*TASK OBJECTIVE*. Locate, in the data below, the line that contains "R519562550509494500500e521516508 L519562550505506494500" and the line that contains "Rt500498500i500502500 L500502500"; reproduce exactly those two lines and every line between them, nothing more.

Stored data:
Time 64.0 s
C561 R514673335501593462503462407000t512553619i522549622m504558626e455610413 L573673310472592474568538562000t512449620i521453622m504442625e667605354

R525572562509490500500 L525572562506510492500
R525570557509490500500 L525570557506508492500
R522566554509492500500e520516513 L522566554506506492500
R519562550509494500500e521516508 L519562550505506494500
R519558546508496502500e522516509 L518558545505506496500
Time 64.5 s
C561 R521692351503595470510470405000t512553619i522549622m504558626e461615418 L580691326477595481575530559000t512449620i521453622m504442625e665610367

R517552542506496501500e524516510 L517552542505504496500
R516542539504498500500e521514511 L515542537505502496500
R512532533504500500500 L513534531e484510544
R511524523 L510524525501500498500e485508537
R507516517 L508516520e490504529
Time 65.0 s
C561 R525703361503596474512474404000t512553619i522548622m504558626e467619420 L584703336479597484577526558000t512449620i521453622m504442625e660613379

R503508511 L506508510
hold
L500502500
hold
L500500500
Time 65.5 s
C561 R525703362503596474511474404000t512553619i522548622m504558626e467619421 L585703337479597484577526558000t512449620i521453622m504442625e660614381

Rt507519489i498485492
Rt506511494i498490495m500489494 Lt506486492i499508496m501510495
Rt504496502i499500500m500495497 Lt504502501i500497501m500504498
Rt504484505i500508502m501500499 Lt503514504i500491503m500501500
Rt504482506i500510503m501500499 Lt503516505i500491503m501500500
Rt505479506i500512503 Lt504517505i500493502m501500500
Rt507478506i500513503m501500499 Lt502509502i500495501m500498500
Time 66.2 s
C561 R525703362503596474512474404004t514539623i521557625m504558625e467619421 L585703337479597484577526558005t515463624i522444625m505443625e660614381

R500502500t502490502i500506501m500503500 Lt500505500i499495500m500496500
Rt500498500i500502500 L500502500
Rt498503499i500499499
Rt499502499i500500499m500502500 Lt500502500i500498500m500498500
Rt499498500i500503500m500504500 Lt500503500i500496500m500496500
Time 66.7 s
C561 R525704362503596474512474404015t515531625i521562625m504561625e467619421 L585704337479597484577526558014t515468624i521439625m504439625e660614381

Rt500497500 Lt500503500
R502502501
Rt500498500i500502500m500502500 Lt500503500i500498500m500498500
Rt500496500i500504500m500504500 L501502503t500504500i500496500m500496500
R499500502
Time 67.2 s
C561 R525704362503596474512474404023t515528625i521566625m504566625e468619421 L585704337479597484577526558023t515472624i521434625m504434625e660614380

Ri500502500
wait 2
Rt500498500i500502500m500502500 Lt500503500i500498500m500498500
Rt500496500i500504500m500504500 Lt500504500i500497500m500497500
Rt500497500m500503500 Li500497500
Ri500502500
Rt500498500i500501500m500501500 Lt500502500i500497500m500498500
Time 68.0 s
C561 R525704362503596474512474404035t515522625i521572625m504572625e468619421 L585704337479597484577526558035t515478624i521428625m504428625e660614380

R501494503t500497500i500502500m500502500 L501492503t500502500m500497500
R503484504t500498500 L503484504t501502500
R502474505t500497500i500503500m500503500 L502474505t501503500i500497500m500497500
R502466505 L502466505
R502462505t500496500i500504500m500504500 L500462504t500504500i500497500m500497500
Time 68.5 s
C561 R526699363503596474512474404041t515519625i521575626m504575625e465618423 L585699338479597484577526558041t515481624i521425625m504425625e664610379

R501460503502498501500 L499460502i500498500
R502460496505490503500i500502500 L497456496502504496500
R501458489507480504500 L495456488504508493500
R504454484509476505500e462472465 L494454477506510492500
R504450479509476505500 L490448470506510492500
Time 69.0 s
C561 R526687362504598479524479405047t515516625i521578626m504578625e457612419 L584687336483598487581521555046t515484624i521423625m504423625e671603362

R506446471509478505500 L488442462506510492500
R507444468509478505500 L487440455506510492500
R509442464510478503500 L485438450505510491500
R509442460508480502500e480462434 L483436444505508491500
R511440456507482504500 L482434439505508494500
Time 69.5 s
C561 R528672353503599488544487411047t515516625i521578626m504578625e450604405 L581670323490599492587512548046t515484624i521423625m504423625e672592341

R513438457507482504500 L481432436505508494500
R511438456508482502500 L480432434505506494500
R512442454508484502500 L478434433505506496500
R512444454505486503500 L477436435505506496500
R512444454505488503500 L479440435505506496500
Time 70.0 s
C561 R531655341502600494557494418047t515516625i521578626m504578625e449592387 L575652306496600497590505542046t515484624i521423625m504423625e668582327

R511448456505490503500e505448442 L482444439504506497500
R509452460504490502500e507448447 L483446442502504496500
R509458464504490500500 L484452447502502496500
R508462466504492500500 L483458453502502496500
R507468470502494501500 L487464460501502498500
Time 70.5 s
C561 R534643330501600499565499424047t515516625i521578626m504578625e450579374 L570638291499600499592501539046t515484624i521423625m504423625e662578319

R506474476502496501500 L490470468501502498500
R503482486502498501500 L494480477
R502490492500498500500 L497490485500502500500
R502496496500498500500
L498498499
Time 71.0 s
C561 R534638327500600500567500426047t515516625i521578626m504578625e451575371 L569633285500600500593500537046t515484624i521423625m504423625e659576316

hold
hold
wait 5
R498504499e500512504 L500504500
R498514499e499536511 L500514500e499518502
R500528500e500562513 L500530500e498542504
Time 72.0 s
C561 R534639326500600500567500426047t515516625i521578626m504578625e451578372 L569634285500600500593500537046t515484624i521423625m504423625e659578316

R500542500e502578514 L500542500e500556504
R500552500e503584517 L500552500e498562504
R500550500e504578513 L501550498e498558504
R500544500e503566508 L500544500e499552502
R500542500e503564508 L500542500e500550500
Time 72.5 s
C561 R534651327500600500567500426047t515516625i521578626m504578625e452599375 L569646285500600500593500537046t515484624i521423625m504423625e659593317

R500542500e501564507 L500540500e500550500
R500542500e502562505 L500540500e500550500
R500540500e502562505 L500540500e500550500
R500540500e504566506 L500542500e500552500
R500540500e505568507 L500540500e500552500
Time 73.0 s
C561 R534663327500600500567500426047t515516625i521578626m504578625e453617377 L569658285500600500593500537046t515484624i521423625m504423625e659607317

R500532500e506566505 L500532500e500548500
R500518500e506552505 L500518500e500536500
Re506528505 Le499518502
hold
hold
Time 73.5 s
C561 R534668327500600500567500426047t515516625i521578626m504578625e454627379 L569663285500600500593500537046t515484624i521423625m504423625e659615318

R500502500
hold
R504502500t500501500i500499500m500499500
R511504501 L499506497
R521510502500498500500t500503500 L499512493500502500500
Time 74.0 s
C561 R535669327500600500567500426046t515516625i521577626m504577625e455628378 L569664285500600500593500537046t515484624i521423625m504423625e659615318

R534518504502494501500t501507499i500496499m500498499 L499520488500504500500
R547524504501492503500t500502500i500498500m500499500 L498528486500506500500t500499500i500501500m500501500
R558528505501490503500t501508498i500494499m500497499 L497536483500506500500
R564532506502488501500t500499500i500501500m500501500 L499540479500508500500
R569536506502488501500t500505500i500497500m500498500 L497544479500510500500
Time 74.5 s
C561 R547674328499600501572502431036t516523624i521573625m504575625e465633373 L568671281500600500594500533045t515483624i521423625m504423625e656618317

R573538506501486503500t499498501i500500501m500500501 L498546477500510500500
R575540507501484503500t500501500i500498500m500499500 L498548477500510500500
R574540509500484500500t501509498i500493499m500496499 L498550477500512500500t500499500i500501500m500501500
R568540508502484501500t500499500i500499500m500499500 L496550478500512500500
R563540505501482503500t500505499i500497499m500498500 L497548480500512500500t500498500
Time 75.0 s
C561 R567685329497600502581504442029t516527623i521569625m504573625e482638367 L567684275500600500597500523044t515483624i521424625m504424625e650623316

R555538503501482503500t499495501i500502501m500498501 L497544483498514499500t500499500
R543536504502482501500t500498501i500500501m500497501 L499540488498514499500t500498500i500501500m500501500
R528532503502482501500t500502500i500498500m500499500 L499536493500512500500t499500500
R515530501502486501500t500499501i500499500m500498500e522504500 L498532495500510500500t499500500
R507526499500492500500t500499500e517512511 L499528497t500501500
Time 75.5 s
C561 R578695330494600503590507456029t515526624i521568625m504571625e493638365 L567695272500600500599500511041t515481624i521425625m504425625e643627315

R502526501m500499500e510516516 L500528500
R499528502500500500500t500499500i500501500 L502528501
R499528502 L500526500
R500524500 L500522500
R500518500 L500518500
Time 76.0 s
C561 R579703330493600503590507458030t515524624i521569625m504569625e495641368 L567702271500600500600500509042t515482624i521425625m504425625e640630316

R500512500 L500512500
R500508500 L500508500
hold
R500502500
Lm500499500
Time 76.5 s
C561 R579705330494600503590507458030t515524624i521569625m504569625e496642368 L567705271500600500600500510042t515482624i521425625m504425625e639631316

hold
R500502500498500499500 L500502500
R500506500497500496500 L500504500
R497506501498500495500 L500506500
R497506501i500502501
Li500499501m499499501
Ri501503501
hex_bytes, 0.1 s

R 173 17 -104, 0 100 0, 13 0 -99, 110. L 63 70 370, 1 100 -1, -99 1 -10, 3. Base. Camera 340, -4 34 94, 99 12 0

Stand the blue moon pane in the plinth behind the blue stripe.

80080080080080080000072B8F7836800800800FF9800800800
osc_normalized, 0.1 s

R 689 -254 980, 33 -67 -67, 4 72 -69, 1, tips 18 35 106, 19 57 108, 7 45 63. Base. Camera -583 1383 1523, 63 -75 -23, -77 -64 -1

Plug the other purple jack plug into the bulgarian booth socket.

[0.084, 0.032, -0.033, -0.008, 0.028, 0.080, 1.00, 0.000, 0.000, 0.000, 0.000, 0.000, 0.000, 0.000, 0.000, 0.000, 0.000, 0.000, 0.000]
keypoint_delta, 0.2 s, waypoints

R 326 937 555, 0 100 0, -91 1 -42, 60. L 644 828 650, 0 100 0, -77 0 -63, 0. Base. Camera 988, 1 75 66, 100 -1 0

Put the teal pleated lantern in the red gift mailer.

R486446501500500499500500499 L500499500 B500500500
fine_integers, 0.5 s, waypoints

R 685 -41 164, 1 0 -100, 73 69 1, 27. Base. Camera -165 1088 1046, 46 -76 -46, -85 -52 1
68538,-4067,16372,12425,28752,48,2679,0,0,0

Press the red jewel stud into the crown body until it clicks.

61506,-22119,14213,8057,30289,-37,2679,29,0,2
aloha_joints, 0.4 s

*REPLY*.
R519562550509494500500e521516508 L519562550505506494500
R519558546508496502500e522516509 L518558545505506496500
Time 64.5 s
C561 R521692351503595470510470405000t512553619i522549622m504558626e461615418 L580691326477595481575530559000t512449620i521453622m504442625e665610367

R517552542506496501500e524516510 L517552542505504496500
R516542539504498500500e521514511 L515542537505502496500
R512532533504500500500 L513534531e484510544
R511524523 L510524525501500498500e485508537
R507516517 L508516520e490504529
Time 65.0 s
C561 R525703361503596474512474404000t512553619i522548622m504558626e467619420 L584703336479597484577526558000t512449620i521453622m504442625e660613379

R503508511 L506508510
hold
L500502500
hold
L500500500
Time 65.5 s
C561 R525703362503596474511474404000t512553619i522548622m504558626e467619421 L585703337479597484577526558000t512449620i521453622m504442625e660614381

Rt507519489i498485492
Rt506511494i498490495m500489494 Lt506486492i499508496m501510495
Rt504496502i499500500m500495497 Lt504502501i500497501m500504498
Rt504484505i500508502m501500499 Lt503514504i500491503m500501500
Rt504482506i500510503m501500499 Lt503516505i500491503m501500500
Rt505479506i500512503 Lt504517505i500493502m501500500
Rt507478506i500513503m501500499 Lt502509502i500495501m500498500
Time 66.2 s
C561 R525703362503596474512474404004t514539623i521557625m504558625e467619421 L585703337479597484577526558005t515463624i522444625m505443625e660614381

R500502500t502490502i500506501m500503500 Lt500505500i499495500m500496500
Rt500498500i500502500 L500502500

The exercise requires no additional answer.